Or consider two actresses charged in the college-admissions scandal. Felicity Huffman received 14 days after waiving a trial. Lori Loughlin could face as long as 45 years (although likely less) if she exercises her right to go to trial. The prosecutor has been clear: “If it’s after trial, we would ask for something substantially higher. If she resolves it before trial, something lower than that.”
In justifying the practice, prosecutors and courts play word games, denying that a far harsher sentence is a “punishment.” Rather, they say, it’s what the defendant deserved for the crime, and the relative lenience of a plea bargain is a “reward” for saving the government the expense, inconvenience and risks of a trial. As the Supreme Court put it: “We cannot hold that it is unconstitutional for the State to extend a benefit to a defendant who in turn extends a substantial benefit to the State” (emphasis added).
Yet imagine if the government, instead of directly punishing disfavored speech, accomplished the same objective in a roundabout way by offering a tax rebate for people who waive their First Amendment rights.
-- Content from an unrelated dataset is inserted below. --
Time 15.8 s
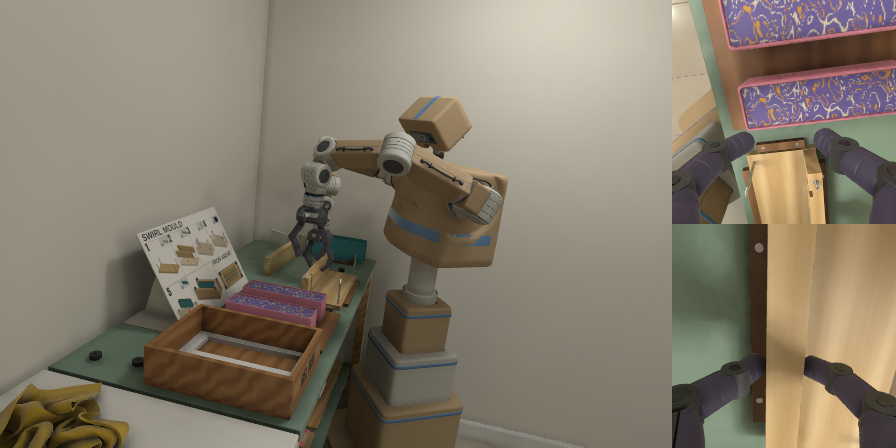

Any judge would see through the maneuver. So why do the courts invoke the same meaningless distinction when it comes to the right to trial?
Because more than 90% of defendants waive the right to trial, usually for fear of the trial penalty. If the penalty were held unconstitutional, it could overwhelm the system. But is that a good enough reason to trample a constitutional right? Under America’s Constitution, rights are the absolutes to which practical considerations must adapt. We can build more courthouses and appoint more judges and prosecutors to accommodate the right to trial. We can also decriminalize many actions that are today treated as crimes, beginning with drug use....
The time has come to end the unconstitutional trial penalty.